Ci sarà anche Confindustria Ceramica, domani, a manifestare davanti al Parlamento Europeo contro il riconoscimento dello status di Economia di Mercato alla Cina

No alla concessione dello status d’economia di mercato alla Cina. Si svolgerà domani, a Bruxelles, davanti la sede della Commissione Europea, la manifestazione Eurofer, indetta dai sindacati europei a cui ha aderito anche Confindustria Ceramica, l’associazione con sede a Sassuolo dei produttori di piastrelle ceramiche. La manifestazione è nata attorno al tavolo che riunisce gli industriali ed i sindacati europei dell’acciaio, ma si è velocemente allargata a tutti quei settori industriali – come la ceramica, le calzature, il tessile abbigliamento, mobili, bicilette, fertilizzanti, carbone solo per citarne i principali – che soffrono della scorretta concorrenza posta in essere dai produttori cinesi.

Scadono proprio del 2016, infatti, i dazi doganali imposti alla ceramica di manifattura cinese dall’Unione Europea nel 2013, dopo una lunga indagine antidumping che vide coinvolti i vertici di Confindustria ceramica affiancati dal Governo e dai parlamentari italiani a Bruxelles. Dazi doganali che andavano a colpire la concorrenza sleale cinese, che arrivarono anche all’80% e che diedero una sana boccata d’ossigino ad un export delle piastrelle made in Sassuolo che allora soffriva tremendamente l’avanzata di interi cargo di ceramica made in cine svenduta a prezzi stracciati.

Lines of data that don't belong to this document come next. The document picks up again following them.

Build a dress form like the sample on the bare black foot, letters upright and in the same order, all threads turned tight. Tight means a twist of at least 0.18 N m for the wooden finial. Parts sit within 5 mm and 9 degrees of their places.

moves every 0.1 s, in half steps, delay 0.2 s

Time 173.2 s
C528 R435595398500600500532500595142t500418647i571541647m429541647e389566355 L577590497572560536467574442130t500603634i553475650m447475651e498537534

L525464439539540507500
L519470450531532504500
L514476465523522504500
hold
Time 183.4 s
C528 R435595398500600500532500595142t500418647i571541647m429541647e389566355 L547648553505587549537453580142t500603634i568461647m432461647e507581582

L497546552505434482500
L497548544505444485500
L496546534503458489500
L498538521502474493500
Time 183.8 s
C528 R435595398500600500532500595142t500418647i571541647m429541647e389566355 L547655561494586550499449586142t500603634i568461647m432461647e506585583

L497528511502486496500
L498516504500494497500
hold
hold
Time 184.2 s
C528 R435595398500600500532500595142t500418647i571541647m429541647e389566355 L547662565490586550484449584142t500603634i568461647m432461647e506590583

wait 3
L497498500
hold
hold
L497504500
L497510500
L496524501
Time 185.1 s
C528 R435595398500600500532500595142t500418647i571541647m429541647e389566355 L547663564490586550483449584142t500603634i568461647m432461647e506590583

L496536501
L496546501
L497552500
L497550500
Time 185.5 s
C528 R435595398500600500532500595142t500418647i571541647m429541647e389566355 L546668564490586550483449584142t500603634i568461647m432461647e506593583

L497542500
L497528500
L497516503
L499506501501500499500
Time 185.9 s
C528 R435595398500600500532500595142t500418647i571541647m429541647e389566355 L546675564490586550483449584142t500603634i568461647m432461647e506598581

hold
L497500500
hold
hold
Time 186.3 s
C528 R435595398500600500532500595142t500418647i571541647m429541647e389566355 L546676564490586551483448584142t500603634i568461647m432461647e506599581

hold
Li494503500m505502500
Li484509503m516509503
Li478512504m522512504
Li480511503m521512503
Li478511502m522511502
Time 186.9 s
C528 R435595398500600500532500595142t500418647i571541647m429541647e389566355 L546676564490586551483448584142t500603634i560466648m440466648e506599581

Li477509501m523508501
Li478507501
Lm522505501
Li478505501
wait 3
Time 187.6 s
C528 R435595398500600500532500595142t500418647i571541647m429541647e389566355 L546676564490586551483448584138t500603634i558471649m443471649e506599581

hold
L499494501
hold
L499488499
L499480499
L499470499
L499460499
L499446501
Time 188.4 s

Confiduestria Ceramica, appoggiata dal Governo, ha chiesto quest’anno il rinnovo dei dazi in scadenza, rinnovo che, però, sarebbe assolutamente vanificato dal riconoscimento dello status di Economai di mercato alla Cina. Gli accordi per l’ingresso della Cina nel WTO, presi nel 2001, prevedevano una verifica, dopo 15 anni, sull’esistenza dei requisiti di ‘economia di mercato’ da parte del grande paese asiatico, condizione particolarmente ambita perché dal riconoscimento di questo status dipende il modo di calcolare le misure antidumping . Dei cinque parametri richiesti, la Cina ne rispetta solamente uno, ragione per cui l’eventuale –oncessione andrebbe a minare uno dei fattori di riequilibrio della competitività – i dazi antidumping, appunto – delle produzioni europee.